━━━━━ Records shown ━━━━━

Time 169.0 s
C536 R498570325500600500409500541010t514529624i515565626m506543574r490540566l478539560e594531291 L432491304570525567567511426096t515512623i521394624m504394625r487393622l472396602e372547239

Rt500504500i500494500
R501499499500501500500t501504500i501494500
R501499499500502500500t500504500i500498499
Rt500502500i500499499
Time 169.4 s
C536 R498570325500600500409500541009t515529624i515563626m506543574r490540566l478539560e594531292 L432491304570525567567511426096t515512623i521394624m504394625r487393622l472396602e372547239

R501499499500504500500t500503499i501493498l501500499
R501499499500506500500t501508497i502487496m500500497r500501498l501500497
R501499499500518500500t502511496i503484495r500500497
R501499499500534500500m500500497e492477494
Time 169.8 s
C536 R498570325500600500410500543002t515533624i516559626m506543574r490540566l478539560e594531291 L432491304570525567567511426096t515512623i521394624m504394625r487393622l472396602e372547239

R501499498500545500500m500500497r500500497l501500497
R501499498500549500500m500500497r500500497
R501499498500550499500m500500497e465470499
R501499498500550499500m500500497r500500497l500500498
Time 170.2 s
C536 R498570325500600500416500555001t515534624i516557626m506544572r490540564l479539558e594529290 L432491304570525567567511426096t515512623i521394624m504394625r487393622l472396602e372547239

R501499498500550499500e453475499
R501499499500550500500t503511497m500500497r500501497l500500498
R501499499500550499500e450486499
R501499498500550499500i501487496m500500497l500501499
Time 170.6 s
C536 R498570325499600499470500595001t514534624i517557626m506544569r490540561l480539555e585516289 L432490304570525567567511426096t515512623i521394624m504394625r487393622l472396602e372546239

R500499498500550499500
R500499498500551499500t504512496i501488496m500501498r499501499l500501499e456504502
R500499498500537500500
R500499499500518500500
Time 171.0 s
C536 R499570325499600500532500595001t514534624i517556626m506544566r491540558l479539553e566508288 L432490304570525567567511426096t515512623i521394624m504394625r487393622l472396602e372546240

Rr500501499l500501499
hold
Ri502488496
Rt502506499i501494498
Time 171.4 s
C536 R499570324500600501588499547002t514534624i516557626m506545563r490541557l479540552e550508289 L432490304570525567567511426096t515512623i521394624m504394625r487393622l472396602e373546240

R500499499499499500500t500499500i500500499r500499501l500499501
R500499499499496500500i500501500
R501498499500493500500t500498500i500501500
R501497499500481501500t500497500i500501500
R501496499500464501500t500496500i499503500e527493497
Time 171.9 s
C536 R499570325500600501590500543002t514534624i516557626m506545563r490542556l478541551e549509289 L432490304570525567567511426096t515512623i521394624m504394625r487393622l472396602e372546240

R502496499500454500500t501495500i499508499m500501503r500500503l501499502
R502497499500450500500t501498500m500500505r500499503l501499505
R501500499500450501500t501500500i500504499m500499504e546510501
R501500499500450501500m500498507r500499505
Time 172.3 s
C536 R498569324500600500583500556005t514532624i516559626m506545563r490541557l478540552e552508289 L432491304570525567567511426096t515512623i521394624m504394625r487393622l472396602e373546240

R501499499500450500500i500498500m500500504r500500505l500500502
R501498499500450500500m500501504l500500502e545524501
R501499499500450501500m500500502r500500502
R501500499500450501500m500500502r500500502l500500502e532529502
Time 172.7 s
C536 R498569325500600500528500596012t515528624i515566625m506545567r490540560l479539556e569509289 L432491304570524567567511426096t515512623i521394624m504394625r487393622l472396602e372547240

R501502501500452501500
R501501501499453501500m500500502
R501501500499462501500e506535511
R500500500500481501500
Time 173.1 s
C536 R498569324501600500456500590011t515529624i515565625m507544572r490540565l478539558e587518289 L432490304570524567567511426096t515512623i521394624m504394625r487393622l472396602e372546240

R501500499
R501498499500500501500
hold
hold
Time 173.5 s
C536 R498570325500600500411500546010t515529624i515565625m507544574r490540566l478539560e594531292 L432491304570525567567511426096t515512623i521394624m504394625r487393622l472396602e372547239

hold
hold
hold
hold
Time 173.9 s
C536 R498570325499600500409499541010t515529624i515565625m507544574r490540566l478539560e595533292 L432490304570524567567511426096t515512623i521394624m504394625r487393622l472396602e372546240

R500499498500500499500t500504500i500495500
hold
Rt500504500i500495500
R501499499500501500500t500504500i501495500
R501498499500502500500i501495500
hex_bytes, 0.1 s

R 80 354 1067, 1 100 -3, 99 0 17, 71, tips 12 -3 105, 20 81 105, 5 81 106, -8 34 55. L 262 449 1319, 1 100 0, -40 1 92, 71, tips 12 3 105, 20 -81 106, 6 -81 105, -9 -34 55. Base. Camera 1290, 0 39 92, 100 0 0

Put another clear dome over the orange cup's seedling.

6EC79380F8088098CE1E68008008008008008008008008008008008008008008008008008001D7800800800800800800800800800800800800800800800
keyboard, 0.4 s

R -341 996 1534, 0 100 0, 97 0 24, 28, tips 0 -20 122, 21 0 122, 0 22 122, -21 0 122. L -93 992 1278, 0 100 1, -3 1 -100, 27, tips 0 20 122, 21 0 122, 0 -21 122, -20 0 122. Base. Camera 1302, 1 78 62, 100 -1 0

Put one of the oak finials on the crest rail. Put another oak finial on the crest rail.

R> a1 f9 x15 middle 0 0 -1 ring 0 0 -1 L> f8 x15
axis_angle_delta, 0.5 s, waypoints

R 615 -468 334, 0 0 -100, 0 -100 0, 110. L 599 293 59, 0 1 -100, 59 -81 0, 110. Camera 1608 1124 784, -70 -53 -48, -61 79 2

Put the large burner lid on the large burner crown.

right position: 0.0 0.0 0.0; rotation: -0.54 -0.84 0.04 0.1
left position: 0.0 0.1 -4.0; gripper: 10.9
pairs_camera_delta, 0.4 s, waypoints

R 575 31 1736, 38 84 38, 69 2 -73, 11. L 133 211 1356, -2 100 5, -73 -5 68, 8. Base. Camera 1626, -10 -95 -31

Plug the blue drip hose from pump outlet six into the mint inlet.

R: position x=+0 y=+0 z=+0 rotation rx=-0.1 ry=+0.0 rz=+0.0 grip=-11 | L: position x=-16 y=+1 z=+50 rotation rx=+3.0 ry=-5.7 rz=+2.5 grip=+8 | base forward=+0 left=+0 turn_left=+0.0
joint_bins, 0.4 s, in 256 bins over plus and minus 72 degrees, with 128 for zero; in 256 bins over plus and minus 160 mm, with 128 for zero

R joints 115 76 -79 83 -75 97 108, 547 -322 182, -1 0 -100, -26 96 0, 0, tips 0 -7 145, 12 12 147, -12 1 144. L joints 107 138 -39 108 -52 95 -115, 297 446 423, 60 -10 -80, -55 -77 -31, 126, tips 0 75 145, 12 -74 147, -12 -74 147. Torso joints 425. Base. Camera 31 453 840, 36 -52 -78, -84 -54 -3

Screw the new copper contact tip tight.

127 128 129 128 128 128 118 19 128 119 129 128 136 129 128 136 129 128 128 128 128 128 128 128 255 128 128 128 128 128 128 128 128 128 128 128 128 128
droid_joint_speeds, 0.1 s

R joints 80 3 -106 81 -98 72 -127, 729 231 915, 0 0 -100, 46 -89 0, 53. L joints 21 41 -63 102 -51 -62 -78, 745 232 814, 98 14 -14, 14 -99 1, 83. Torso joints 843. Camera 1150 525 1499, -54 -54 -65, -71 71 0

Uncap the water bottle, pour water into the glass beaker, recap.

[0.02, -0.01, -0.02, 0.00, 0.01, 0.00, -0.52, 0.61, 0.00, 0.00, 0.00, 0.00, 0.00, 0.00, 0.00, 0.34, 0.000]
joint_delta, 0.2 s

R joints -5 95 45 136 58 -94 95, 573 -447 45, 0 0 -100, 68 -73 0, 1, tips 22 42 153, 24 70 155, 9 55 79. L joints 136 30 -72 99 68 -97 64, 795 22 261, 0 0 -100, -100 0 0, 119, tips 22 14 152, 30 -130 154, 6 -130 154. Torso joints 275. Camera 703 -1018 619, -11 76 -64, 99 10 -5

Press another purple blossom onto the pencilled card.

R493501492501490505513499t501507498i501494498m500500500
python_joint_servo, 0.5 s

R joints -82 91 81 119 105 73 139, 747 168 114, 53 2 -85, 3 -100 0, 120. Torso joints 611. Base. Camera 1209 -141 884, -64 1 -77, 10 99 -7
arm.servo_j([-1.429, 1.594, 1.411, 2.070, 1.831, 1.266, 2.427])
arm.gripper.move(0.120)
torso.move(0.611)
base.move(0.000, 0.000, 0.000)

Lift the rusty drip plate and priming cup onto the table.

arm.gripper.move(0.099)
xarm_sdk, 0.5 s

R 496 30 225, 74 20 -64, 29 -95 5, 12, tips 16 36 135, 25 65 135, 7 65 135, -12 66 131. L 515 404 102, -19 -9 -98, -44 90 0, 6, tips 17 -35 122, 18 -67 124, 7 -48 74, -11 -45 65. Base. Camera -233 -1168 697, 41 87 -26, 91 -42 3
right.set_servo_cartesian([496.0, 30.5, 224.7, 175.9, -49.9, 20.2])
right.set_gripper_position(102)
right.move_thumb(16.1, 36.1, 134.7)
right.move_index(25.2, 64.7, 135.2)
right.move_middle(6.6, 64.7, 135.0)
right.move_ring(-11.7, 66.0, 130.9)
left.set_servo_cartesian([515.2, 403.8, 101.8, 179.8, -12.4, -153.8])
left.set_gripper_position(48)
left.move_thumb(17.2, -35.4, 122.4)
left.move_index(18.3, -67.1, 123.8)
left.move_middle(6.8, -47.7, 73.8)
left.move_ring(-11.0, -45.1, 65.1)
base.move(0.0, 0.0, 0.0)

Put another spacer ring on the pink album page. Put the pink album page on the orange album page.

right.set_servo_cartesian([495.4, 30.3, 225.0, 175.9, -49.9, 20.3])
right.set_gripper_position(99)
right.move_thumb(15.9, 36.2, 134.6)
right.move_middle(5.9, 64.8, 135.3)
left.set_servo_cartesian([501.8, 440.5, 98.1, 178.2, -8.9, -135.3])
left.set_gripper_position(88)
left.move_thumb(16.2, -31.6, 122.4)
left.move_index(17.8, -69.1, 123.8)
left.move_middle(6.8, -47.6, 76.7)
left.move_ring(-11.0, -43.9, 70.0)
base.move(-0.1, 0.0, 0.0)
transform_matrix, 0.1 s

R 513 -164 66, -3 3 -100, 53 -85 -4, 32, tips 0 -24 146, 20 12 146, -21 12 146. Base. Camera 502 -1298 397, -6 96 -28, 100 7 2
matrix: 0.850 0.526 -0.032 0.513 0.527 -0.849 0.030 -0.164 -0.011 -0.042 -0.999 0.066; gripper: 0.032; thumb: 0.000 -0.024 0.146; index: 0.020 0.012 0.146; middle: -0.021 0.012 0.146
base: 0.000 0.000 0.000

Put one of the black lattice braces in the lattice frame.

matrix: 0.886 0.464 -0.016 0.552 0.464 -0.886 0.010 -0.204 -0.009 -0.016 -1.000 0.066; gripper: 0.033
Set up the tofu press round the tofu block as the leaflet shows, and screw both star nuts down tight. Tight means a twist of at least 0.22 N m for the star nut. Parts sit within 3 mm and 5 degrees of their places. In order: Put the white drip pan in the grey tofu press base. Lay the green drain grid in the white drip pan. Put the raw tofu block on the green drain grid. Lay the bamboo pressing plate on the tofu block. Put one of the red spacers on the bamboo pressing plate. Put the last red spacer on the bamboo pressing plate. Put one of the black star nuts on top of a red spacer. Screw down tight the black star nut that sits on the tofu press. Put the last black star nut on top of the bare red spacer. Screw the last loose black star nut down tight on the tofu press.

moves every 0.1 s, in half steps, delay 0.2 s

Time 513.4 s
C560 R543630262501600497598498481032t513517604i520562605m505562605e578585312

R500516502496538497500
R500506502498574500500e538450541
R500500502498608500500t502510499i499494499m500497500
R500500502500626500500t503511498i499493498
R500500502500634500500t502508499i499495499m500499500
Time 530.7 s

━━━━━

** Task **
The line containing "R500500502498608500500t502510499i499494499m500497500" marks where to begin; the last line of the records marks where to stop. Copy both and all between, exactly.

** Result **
R500500502498608500500t502510499i499494499m500497500
R500500502500626500500t503511498i499493498
R500500502500634500500t502508499i499495499m500499500
Time 530.7 s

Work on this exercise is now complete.